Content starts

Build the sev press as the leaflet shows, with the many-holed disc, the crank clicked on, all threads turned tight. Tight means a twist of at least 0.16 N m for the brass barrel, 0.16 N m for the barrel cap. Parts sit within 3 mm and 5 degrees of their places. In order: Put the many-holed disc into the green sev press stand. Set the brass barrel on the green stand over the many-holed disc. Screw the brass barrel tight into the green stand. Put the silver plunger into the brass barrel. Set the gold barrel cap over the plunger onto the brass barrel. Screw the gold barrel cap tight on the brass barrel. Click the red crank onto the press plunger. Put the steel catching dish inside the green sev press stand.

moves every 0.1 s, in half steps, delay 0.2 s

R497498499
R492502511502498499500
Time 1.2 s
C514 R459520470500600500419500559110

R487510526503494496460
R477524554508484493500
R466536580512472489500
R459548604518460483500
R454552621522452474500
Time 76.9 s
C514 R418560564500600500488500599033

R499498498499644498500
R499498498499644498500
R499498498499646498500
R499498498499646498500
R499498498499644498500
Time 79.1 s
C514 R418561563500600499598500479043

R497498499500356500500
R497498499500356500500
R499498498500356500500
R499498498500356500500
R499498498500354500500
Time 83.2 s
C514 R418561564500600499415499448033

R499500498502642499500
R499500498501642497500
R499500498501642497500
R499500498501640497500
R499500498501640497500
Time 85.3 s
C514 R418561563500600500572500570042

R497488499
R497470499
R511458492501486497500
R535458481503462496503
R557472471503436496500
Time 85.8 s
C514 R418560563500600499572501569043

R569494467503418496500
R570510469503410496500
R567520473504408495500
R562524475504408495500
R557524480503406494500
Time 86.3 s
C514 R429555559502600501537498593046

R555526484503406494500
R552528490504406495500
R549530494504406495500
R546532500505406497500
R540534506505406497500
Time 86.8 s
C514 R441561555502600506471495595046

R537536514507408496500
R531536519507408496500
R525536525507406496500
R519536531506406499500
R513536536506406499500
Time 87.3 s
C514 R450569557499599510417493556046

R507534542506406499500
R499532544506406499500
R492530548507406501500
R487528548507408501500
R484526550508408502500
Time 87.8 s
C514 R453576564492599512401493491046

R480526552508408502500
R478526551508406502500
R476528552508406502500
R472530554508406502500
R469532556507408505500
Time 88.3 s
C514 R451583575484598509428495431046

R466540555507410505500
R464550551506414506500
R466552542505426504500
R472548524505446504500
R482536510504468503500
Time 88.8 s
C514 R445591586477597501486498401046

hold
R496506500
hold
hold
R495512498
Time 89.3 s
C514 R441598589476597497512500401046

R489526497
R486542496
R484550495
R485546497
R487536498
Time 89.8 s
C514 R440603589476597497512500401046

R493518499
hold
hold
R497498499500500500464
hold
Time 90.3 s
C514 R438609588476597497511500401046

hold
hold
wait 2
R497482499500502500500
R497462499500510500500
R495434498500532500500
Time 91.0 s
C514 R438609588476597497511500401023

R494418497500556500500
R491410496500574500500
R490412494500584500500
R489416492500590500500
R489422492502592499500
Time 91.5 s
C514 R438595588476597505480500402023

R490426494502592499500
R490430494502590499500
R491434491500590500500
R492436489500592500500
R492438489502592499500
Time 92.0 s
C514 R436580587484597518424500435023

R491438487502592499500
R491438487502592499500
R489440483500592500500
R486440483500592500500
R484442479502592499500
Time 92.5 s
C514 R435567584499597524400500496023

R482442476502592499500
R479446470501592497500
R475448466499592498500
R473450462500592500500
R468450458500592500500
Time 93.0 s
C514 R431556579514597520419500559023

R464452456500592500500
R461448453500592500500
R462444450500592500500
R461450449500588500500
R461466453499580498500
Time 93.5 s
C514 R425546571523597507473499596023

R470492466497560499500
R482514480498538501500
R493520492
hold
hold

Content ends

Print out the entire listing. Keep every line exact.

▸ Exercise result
Build the sev press as the leaflet shows, with the many-holed disc, the crank clicked on, all threads turned tight. Tight means a twist of at least 0.16 N m for the brass barrel, 0.16 N m for the barrel cap. Parts sit within 3 mm and 5 degrees of their places. In order: Put the many-holed disc into the green sev press stand. Set the brass barrel on the green stand over the many-holed disc. Screw the brass barrel tight into the green stand. Put the silver plunger into the brass barrel. Set the gold barrel cap over the plunger onto the brass barrel. Screw the gold barrel cap tight on the brass barrel. Click the red crank onto the press plunger. Put the steel catching dish inside the green sev press stand.

moves every 0.1 s, in half steps, delay 0.2 s

R497498499
R492502511502498499500
Time 1.2 s
C514 R459520470500600500419500559110

R487510526503494496460
R477524554508484493500
R466536580512472489500
R459548604518460483500
R454552621522452474500
Time 76.9 s
C514 R418560564500600500488500599033

R499498498499644498500
R499498498499644498500
R499498498499646498500
R499498498499646498500
R499498498499644498500
Time 79.1 s
C514 R418561563500600499598500479043

R497498499500356500500
R497498499500356500500
R499498498500356500500
R499498498500356500500
R499498498500354500500
Time 83.2 s
C514 R418561564500600499415499448033

R499500498502642499500
R499500498501642497500
R499500498501642497500
R499500498501640497500
R499500498501640497500
Time 85.3 s
C514 R418561563500600500572500570042

R497488499
R497470499
R511458492501486497500
R535458481503462496503
R557472471503436496500
Time 85.8 s
C514 R418560563500600499572501569043

R569494467503418496500
R570510469503410496500
R567520473504408495500
R562524475504408495500
R557524480503406494500
Time 86.3 s
C514 R429555559502600501537498593046

R555526484503406494500
R552528490504406495500
R549530494504406495500
R546532500505406497500
R540534506505406497500
Time 86.8 s
C514 R441561555502600506471495595046

R537536514507408496500
R531536519507408496500
R525536525507406496500
R519536531506406499500
R513536536506406499500
Time 87.3 s
C514 R450569557499599510417493556046

R507534542506406499500
R499532544506406499500
R492530548507406501500
R487528548507408501500
R484526550508408502500
Time 87.8 s
C514 R453576564492599512401493491046

R480526552508408502500
R478526551508406502500
R476528552508406502500
R472530554508406502500
R469532556507408505500
Time 88.3 s
C514 R451583575484598509428495431046

R466540555507410505500
R464550551506414506500
R466552542505426504500
R472548524505446504500
R482536510504468503500
Time 88.8 s
C514 R445591586477597501486498401046

hold
R496506500
hold
hold
R495512498
Time 89.3 s
C514 R441598589476597497512500401046

R489526497
R486542496
R484550495
R485546497
R487536498
Time 89.8 s
C514 R440603589476597497512500401046

R493518499
hold
hold
R497498499500500500464
hold
Time 90.3 s
C514 R438609588476597497511500401046

hold
hold
wait 2
R497482499500502500500
R497462499500510500500
R495434498500532500500
Time 91.0 s
C514 R438609588476597497511500401023

R494418497500556500500
R491410496500574500500
R490412494500584500500
R489416492500590500500
R489422492502592499500
Time 91.5 s
C514 R438595588476597505480500402023

R490426494502592499500
R490430494502590499500
R491434491500590500500
R492436489500592500500
R492438489502592499500
Time 92.0 s
C514 R436580587484597518424500435023

R491438487502592499500
R491438487502592499500
R489440483500592500500
R486440483500592500500
R484442479502592499500
Time 92.5 s
C514 R435567584499597524400500496023

R482442476502592499500
R479446470501592497500
R475448466499592498500
R473450462500592500500
R468450458500592500500
Time 93.0 s
C514 R431556579514597520419500559023

R464452456500592500500
R461448453500592500500
R462444450500592500500
R461450449500588500500
R461466453499580498500
Time 93.5 s
C514 R425546571523597507473499596023

R470492466497560499500
R482514480498538501500
R493520492
hold
hold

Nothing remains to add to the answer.